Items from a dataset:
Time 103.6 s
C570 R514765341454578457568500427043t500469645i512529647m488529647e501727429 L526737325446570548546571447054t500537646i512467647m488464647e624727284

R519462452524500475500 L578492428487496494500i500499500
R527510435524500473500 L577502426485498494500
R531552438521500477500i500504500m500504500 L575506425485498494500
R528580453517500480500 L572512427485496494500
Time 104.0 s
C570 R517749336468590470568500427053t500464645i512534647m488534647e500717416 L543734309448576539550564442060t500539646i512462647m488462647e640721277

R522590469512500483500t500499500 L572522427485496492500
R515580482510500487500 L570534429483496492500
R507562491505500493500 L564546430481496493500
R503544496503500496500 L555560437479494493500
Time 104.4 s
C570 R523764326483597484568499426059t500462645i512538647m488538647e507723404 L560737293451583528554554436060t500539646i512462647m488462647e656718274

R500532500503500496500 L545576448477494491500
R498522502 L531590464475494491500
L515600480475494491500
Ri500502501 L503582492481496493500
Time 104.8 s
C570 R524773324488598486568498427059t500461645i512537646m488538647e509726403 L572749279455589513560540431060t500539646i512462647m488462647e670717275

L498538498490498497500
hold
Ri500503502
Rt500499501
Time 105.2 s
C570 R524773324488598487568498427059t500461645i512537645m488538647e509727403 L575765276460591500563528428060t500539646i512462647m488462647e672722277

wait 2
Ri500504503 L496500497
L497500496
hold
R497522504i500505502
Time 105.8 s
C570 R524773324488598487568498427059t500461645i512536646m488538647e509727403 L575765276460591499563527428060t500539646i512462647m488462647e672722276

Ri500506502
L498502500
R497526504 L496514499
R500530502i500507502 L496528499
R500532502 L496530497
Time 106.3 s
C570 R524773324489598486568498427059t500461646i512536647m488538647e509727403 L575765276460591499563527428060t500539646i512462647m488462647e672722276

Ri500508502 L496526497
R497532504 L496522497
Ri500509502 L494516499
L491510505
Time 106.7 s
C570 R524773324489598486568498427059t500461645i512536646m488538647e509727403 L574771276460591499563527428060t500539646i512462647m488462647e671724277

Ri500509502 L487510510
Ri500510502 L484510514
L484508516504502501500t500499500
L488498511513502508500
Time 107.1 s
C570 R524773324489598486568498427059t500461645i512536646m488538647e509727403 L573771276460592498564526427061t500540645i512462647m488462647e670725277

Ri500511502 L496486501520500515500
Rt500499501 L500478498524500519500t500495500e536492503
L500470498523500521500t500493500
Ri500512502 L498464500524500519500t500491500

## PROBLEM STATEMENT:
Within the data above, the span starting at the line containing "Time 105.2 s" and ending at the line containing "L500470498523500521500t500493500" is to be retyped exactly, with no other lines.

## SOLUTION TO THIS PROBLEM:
Time 105.2 s
C570 R524773324488598487568498427059t500461645i512537645m488538647e509727403 L575765276460591500563528428060t500539646i512462647m488462647e672722277

wait 2
Ri500504503 L496500497
L497500496
hold
R497522504i500505502
Time 105.8 s
C570 R524773324488598487568498427059t500461645i512536646m488538647e509727403 L575765276460591499563527428060t500539646i512462647m488462647e672722276

Ri500506502
L498502500
R497526504 L496514499
R500530502i500507502 L496528499
R500532502 L496530497
Time 106.3 s
C570 R524773324489598486568498427059t500461646i512536647m488538647e509727403 L575765276460591499563527428060t500539646i512462647m488462647e672722276

Ri500508502 L496526497
R497532504 L496522497
Ri500509502 L494516499
L491510505
Time 106.7 s
C570 R524773324489598486568498427059t500461645i512536646m488538647e509727403 L574771276460591499563527428060t500539646i512462647m488462647e671724277

Ri500509502 L487510510
Ri500510502 L484510514
L484508516504502501500t500499500
L488498511513502508500
Time 107.1 s
C570 R524773324489598486568498427059t500461645i512536646m488538647e509727403 L573771276460592498564526427061t500540645i512462647m488462647e670725277

Ri500511502 L496486501520500515500
Rt500499501 L500478498524500519500t500495500e536492503
L500470498523500521500t500493500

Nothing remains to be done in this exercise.